La science sait parfois, elle aussi, être une jungle. Carnet du Monde daté du 11 avril 2019. On y apprend la mort, survenue le 5 avril, du Pr Dominique Stéhelin. « Esprit brillant, il appartenait à ces grands chercheurs qui allient une intelligence exceptionnelle à une formidable intuition, résume avec justesse La Voix du Nord. Il avait ainsi apporté une contribution majeure à la découverte des oncogènes, une catégorie de gènes dont l’altération favorise la survenue des cancers. »

Pour l’avoir rencontré à plusieurs reprises dans les années 1980 (pour Le Monde) nous gardons de Dominique Stéhélin le souvenir d’un biologiste hors du commun, brillant, pédagogue, charismatique – le représentant d’une nouvelle génération incarnée quelques années plus tôt par son confrère Philippe Maupas (1939-1981) . Deux hommes promis au Nobel de médecine qui, de manière différente mais également injuste leur échappa.

« Au début des années 1970, les mécanismes du cancer faisaient l’objet de nombreux débats, rappelle l’Inserm dans la biographie qu’il lu avait consacré.
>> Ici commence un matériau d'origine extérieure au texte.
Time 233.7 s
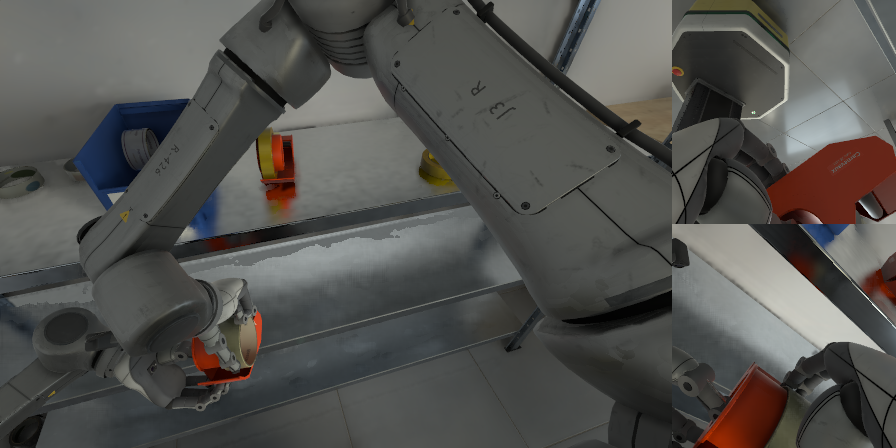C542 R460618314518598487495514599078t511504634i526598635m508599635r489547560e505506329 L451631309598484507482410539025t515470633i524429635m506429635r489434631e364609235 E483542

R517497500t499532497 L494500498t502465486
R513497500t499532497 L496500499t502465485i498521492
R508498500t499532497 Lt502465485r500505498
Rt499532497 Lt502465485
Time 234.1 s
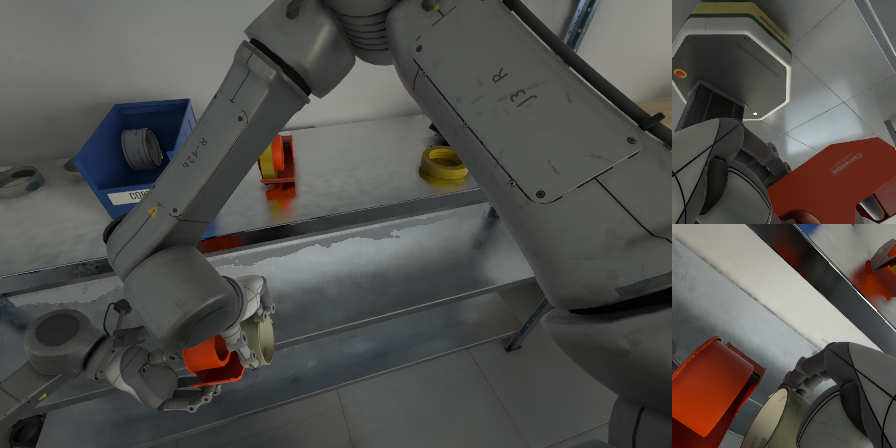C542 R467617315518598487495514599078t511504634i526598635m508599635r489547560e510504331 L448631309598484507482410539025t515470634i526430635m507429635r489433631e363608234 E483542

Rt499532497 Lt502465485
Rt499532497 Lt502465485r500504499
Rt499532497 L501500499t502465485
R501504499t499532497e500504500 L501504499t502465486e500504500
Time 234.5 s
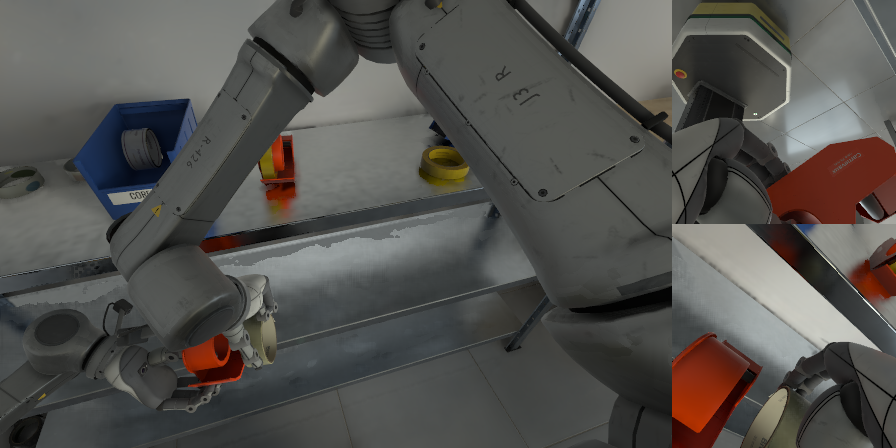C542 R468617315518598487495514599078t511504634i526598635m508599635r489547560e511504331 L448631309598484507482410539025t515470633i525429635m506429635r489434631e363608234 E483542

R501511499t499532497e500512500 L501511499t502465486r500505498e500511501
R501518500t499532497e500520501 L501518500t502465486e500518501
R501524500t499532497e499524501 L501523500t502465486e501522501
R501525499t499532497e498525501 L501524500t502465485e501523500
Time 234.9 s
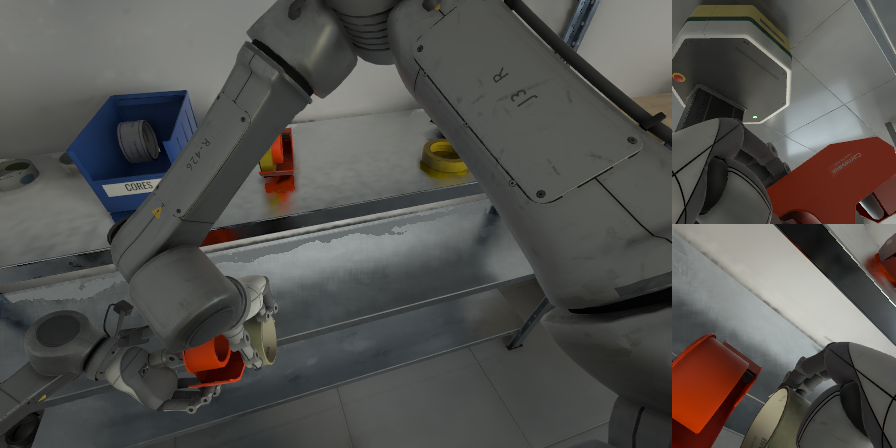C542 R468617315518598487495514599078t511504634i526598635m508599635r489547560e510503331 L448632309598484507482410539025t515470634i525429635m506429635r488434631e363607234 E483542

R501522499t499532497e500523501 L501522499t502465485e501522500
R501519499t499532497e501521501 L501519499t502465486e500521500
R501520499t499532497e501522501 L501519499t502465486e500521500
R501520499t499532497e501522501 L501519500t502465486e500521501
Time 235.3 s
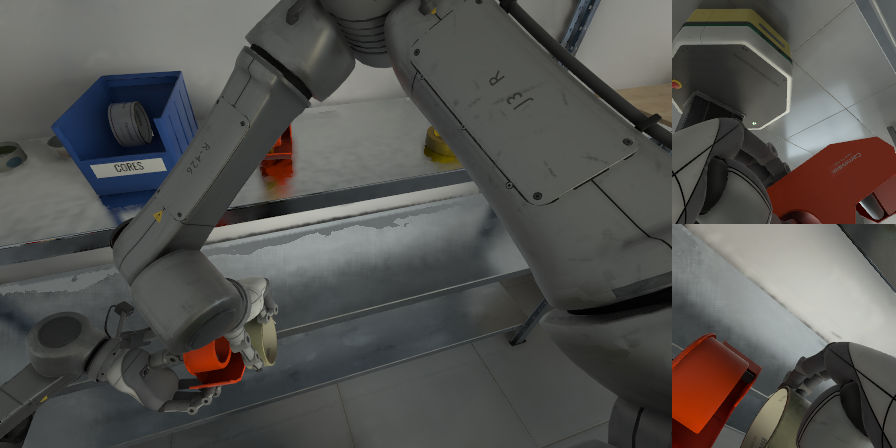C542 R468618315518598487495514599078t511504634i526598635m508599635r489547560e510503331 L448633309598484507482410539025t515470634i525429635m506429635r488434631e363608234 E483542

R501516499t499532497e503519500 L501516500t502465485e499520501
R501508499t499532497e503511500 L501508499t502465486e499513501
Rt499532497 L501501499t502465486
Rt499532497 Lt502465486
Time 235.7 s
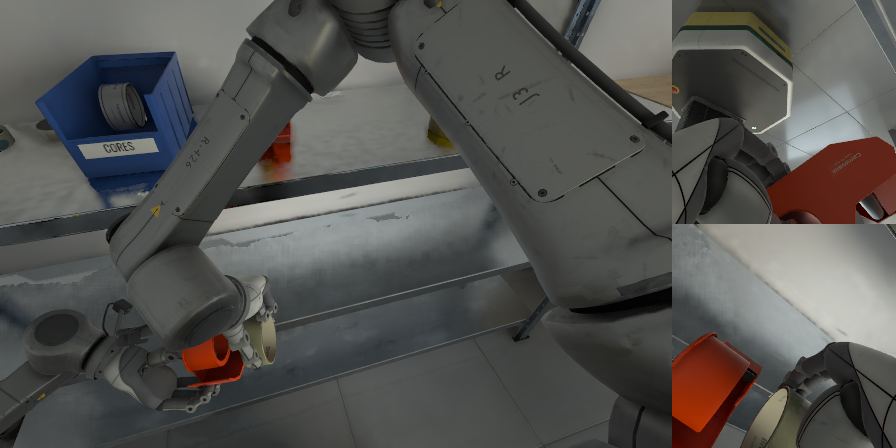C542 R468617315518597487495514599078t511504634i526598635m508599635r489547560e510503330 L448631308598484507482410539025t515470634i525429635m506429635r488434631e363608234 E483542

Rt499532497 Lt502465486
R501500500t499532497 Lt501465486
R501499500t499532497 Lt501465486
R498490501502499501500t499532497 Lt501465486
Les uns pensaient que les causes de la cancérisation étaient externes aux cellules (théorie virale des cancers), alors que d’autres défendaient une origine cellulaire des dérèglements cancérigènes (théorie génétique). La connaissance des virus et l’avènement de la biologie moléculaire ont permis de clarifier ce débat. Le premier virus identifié pour causer des tumeurs (sarcomes) chez le poulet fut le virus du sarcome de Rous en 1911 par le chercheur américain Peyton Rous.
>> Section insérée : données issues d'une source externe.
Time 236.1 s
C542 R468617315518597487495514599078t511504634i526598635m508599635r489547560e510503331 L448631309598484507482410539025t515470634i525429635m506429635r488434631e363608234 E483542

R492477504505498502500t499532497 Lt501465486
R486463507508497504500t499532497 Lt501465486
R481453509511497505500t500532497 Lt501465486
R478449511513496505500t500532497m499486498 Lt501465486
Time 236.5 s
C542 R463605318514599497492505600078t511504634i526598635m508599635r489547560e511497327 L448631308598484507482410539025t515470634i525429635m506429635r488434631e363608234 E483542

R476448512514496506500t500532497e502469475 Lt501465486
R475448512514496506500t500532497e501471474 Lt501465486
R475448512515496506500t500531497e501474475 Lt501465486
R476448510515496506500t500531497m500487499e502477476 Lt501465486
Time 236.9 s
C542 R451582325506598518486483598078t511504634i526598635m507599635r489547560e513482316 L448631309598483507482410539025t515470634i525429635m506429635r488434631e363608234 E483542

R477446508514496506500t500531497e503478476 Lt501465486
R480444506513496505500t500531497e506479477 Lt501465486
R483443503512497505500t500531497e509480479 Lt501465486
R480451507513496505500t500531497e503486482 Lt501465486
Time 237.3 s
 « En 1976, Dominique Stéhelin, alors chercheur détaché du CNRS dans le laboratoire de Michael Bishop à San Francisco, démontre par une technique d’hybridation différentielle, la présence d’un fragment d’ADN du virus du sarcome de Rous dans le génome de cellules normales non infectées. Cela démontrait que le gène src du virus avait sa contrepartie dans les cellules normales et sa caractérisation a permis de montrer que le virus était devenu cancérigène, en incorporant et en modifiant ce gène dans son génome. Quinze ans plus tard, en 1989, le prix Nobel de physiologie et médecine a été décerné pour cette découverte de l’origine cellulaire des oncogènes rétroviraux aux co-auteurs du travail, les américains Michael Bishop et Harold Varmus. »

Le Monde du 10 octobre 1989

C’était il y a trente ans. Et nous gardons également en mémoire la profonde injustice que ressentit la communauté scientifique spécialisée en apprenant  l’exclusion du chercheur français d’une récompense qu’il méritait amplement de partager – et ce d’autant que les deux lauréats plaidèrent sa cause. En vain. Rue des Italiens, Le Monde daté du 10 octobre 1989 :

« Le prix Nobel de médecine a été décerné, lundi 9 octobre, à deux chercheurs américains de San-Francisco, J. Michael Bishop et Harold E. Varmus, pour leur découverte de  » l’origine cellulaire des oncogènes rétroviraux « .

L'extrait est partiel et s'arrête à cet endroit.